The obstacles to developing a therapeutic community can be obvious or subtle. The forces of materialism are always shadowing around the edges, whispering “you do not have enough, others have more,” or “you are angry, and it’s their fault,” or “you are not safe, attack while you can,” or “speed up to stay ahead of the others.” The aggression of not wanting to be touched suddenly flares. The clients’ families and our internal critics demand more results for less money in a briefer period. Our patience is constantly tested. Heated words are exchanged … whom can we trust? In a therapeutic community we need to have a buoyancy, a palpable atmosphere of love and kindness and accommodation, since people are going to hurt each other, psychologically and emotionally. In that kind of atmosphere we are less apt to over-personalize the hurts: the personal boundary violation, the neglect, the empathic failure, the harsh word, the put down, the irritation, the misunderstanding, the control. Some kind of genuine positive regard has to permeate as the cushion and ground of goodness. If one ignores any feedback, then the “messages” (direct verbal feedback or more indirect) from the environment will get stronger, louder and more insistent … and more likely that hurt will happen when the feedback finally gets through. Surrendering personal territory and letting go of the habitual over-focus on one’s personal happiness and security, makes one less prone to over-personalizing hurt. Hurt is just part of the love-hate weather of community. The entire range of experience comes through and is on full display. We can open to that. We can work with that. We can relax with that. Let’s share the apple.


◈ Dedication ◈

This paper is dedicated to the people of Windhorse, with the wish that they may find their way in the future, in community, in friendship. May this paper provide some small ray of inspiration that those who are lost in the realms of madness may find their way home to their heart-friends.


Select Bibliography

These are recommended source materials for the study of therapeutic community in the Windhorse Project:

  1. “Creating An Environment of Sanity,” Chogyam Trungpa, in The Sanity We Are Born With, Shambhala Publications, 2005.

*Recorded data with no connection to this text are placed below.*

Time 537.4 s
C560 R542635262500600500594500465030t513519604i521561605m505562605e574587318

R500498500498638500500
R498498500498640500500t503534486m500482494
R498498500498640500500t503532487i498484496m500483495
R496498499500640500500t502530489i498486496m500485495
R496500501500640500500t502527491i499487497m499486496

  2. Sakyong Mipham Rinpoche, The Shambhala Principle: Discovering Humanity’s Hidden Treasure, 2014.

  3. Edward Podvoll, Recovering Sanity, especially the section on “Healing Community: The Binding Factors” in Recovering Sanity, chapter 7, pp. 306–313.

  4. Jeffrey Fortuna, “Maxwell Jones: A Recollection,” Journal of Contemplative Psychotherapy, vol. VII.

  5. Jeffrey Fortuna, “The Way of Council in Windhorse,” 2012.

  6. Maxwell Jones, “Synthesis,” in From A Closed to An Open System in a Mental Hospital.

  7. Maxwell Jones, “Therapeutic Communities in Retrospect,” Journal of Contemplative Psychotherapy, Vol. IV.